As Kim Dong-sun was promoted in rank his pay and privileges increased as well. When he progressed to the middle ranks of officers in the People’s Army he was decreasingly under the ever watchful eyes of political officers from the People’s Ministry of Security, North Korea’s version of the secret police. This increased status allowed him to move his widowed mother and sister from the rural area to a small apartment in Pyongyang. In addition, he was able to get his now educated sister a much coveted clerical position in the People’s Army Headquarters. With her relatively well paying job and a regular stipend from Kim, his mother and sister could live in relative comfort in the capital city of Pyongyang.
After serving faithfully in the People’s Army for several years, Kim was promoted to the rank of Colonel and chosen to command a group of North Korean nuclear technicians and guided missile engineers who were to be dispatched to Pakistan in a DPRK cooperative effort with the Pakistani government. Pakistan needed raw uranium that was available in abundance and at cheap prices from the mines of North Korea for their enrichment centrifuges and, in turn, the DPRK needed the nuclear enrichment technology that the government of Pakistan had purchased at substantial cost, and with the help of unethical stealth from the German Metallurgist, Doctor A.Q. Khan, who was considered the father of the Pakistani nuclear weapons program. Thus a
devilish partnership was born between the two countries.
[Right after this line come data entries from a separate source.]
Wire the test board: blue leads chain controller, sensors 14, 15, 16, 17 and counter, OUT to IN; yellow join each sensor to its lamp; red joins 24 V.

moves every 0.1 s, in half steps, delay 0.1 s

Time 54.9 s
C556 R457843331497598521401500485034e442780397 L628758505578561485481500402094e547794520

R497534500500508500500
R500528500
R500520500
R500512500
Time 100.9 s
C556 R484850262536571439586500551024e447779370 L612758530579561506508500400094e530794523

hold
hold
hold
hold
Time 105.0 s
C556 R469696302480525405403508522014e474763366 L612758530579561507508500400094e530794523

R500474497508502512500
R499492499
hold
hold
Over the years the DPRK and Pakistani partnership, primarily under the direction of Colonel Kim, prospered, producing mutually beneficial results for both of the parties. Pakistan was able to supplement its domestic supply of uranium with ore from the mines of North Korea. The supply was plentiful, the transport by sea freighter was simple and inexpensive, therefore making it preferable to purchase this commodity from their North Korean partners than to invade their native supply, an important resource the Pakistanis wanted to husband for a rainy day. In return, the Koreans gained valuable technical knowledge from the Pakistanis that enabled them to fast track their own nuclear enrichment plant, and were even able to trade for highly enriched uranium itself that they used to create their first crude nuclear bomb which they detonated in a test in 2006.
Colonel Kim’s efforts pleased the Chong leadership. He was rewarded with more pay and permission to travel freely between the DPRK and Pakistan in the conduct of his work. The link with the Pakistanis was the essential element in the maturation of the DPRK nuclear program, and Colonel Kim was the vital conduit between the two parties. Colonel Kim Dong-sun soon learned that his leadership of the North Korean technical team and diplomatic skill were the glue that held the partnership together. He was granted extraordinary latitude by both partners to ensure its continued success.
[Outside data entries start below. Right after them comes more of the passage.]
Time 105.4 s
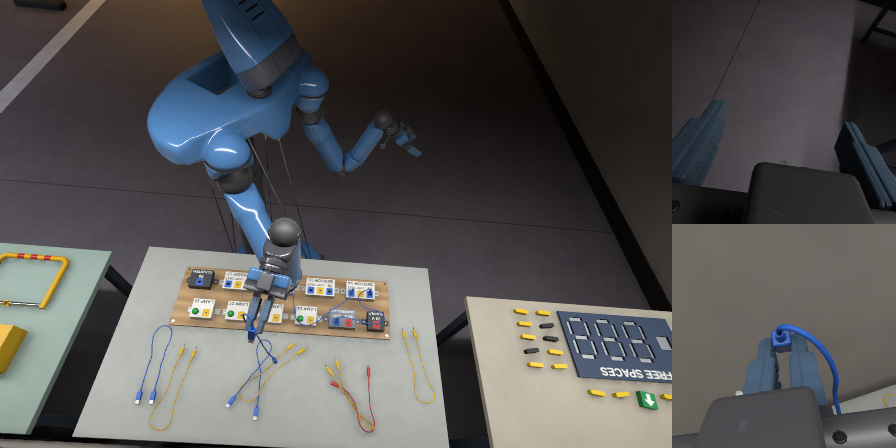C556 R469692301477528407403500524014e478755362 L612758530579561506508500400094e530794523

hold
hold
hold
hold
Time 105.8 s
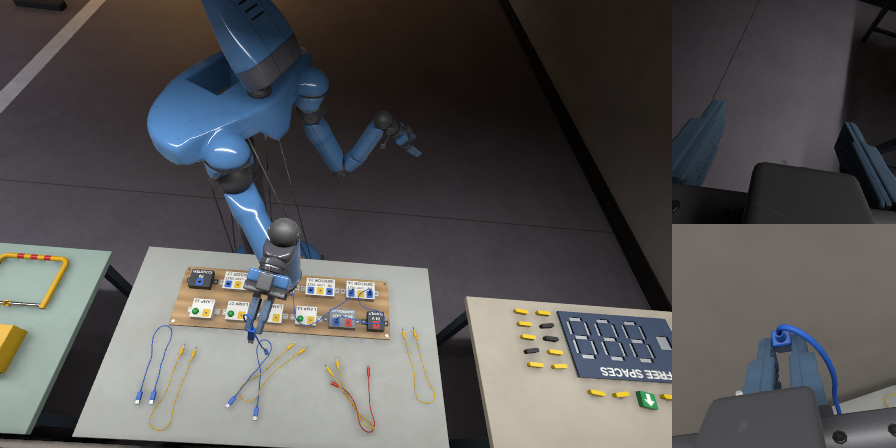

With great freedom of movement and action within Pakistan, and occasionally to other Islamic countries, including one of North Korea’s only other allies, the Islamic Republic of Iran, unimpeded and unquestioned by his possession of a Diplomatic Passport, and untethered by a lack of direct supervision by his army commanders or the People’s Ministry of Security, Colonel Kim was the rarest of North Korea’s international envoys. He could do virtually anything he wanted within well-calculated reason.
But like all men, Colonel Kim was a victim of human frailty. His wealth of power within the Pakistani strategic military hierarchy and unusual freedom of movement within that country had exposed in him the basest of human flaws, greed.